I guess I’m being extremely open about this but in my current mood (that’ll probably change in a month once God’s helped me through this season and I’ll cringe when I re-read this) I don’t care because it needs to be talked about. Single women, Godly single women want sex too and we struggle having sex drives too. We struggle with being and/or wanting to be physical. And I’m talking about women who are unattached, not being pursued. I know that when in a dating relationship the whole sexual desire thing rears its head. But I’m talking about the women in my position, no prospects and no pursuers.
Paul says in 1 Corinthians 7:8-9,
“To the unmarried and the widows I say that it is good for them to remain single, as I am. But if they cannot exercise self-control, they should marry. For it is better to marry than to burn with passion.”
I feel like we are a category that the church or at least Christian culture doesn’t know what to do with. Or maybe there’s just not as much open dialogue about it because not as many women do talk about it seems like a non-issue. Or maybe it’s just me.
As far as addressing the issue itself, that’s another conversation for another time. But I will say, as I’ve alluded to in other posts I have been out of a relationship now for 8 years mostly because the handful of guys I’ve been interested haven’t reciprocated. Which I’m completely fine with! I was saved a TON of heartbreak. But I bring up the time frame thing because in these last 8 years I’ve had many, many seasons and struggles. Some struggles are continuous cycles while others are more one-time life lesson types. I know that my own personal restlessness with this particular issue will cycle around. But I know the longer God has me single and the older I get, the more it will come up because again, he designed me to have… oh I’ll just say it… a high sex drive.
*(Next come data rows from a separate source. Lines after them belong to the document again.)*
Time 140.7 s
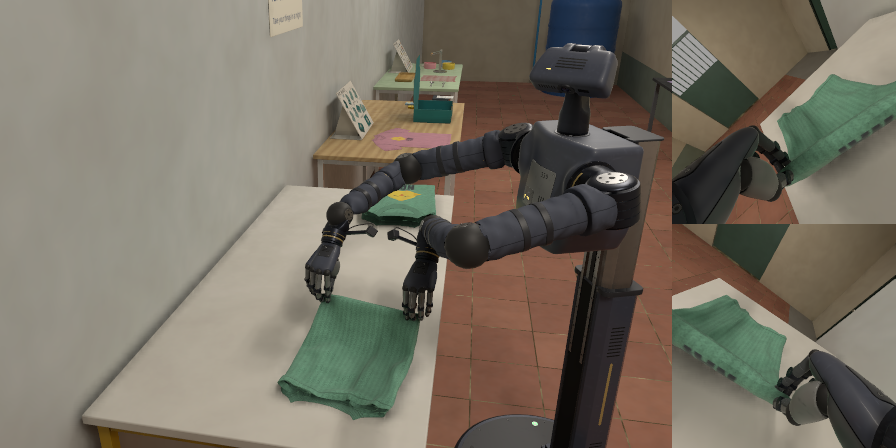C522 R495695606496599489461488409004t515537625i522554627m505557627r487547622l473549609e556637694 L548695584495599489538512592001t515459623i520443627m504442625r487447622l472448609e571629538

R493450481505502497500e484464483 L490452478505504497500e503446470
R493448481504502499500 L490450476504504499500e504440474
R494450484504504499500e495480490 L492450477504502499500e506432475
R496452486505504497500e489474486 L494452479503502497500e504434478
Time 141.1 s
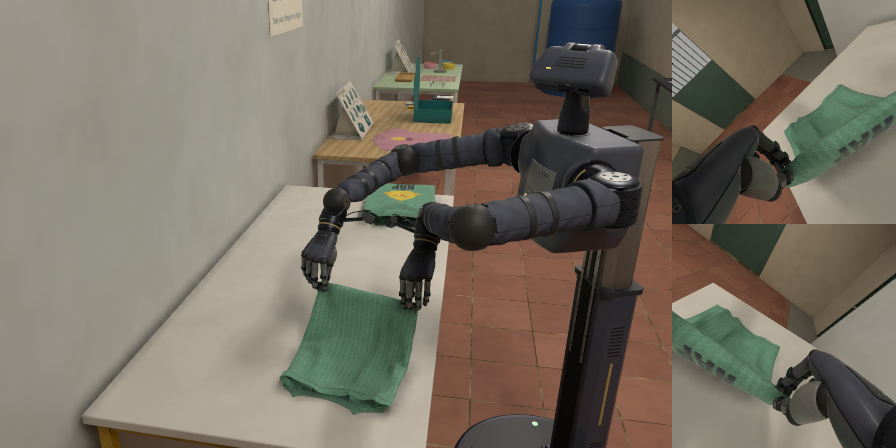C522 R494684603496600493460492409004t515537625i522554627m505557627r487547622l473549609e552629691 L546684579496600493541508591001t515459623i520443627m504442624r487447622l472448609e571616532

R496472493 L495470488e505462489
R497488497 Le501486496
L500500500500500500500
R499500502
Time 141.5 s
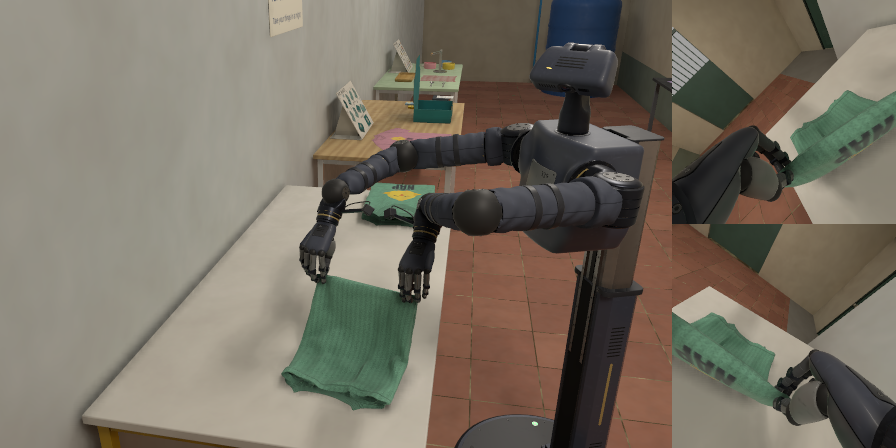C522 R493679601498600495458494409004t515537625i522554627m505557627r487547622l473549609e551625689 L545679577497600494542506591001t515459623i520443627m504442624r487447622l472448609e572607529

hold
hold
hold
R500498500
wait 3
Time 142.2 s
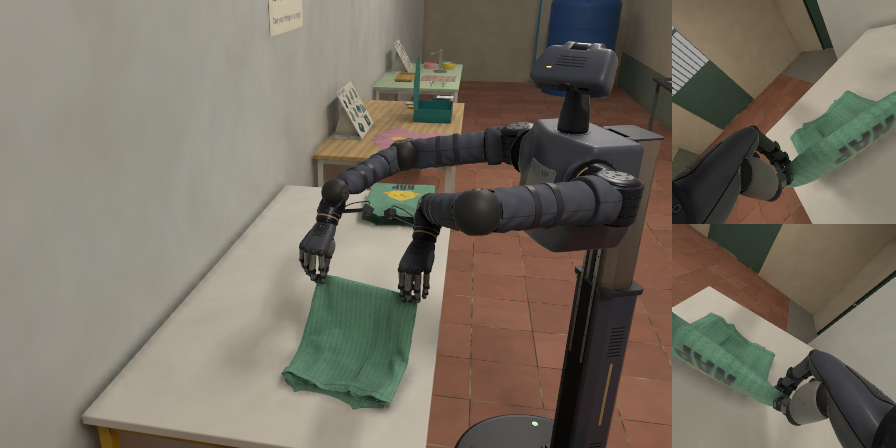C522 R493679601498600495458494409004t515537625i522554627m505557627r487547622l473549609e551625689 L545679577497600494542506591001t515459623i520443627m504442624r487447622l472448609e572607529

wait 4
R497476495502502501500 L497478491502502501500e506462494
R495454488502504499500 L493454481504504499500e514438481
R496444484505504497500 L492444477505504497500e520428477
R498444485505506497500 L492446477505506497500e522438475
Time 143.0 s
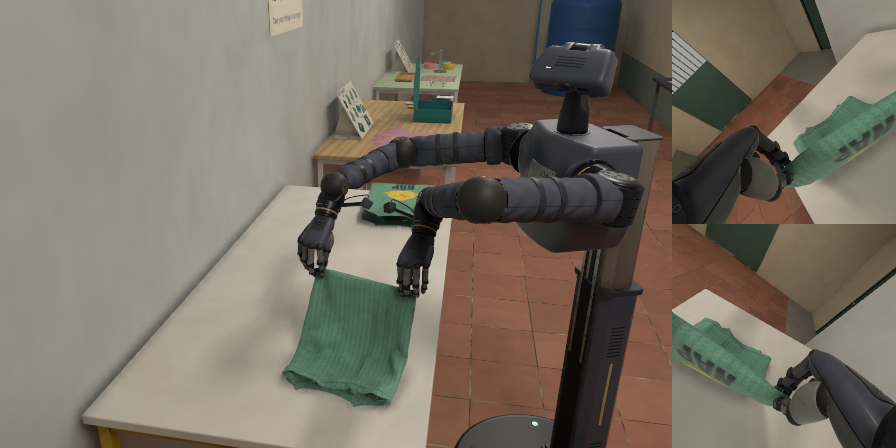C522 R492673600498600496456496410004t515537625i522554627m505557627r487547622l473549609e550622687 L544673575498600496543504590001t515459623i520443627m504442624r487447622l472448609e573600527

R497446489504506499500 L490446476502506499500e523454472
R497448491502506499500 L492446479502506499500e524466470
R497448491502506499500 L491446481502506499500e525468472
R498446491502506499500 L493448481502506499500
I will also say this, 3 times in Song of Solomon (2:7,3:5,8:4) we read: “I adjure you, O daughters of Jerusalem, that you not stir up or awaken love until it pleases.” The bride is talking about not awakening sexual desires until the right time in the context of purity. This was her prayer. So I do know that as single men AND women this needs to be a prayer that we are constantly repeating. What those verses don’t say is to kill sexual desire until it’s time. It says they are not be stirred up. It doesn’t mean that we don’t still have them, we are just to live a life that refrains from doing/saying/thinking etc things that will stir them.
So I guess there’s some words of practical advice to tackle the issue itself after all. But the main reason behind this post was one-to outlet my own personal thoughts on the issue; two-to provide encouragement to other single women who are in the same boat I am; and three-to offer insight to others within the Church that it’s an issue that needs to be addressed more. We live in a world where anything can be sexualized and we as women are scrutinized for our bodies (whether by others or ourselves). There’s so much going on already, we shouldn’t feel ashamed or weird or heaven forbid like an inferior godly woman simply because we have an existing sex drive we’re striving to keep asleep until the right time but know full well it still exists.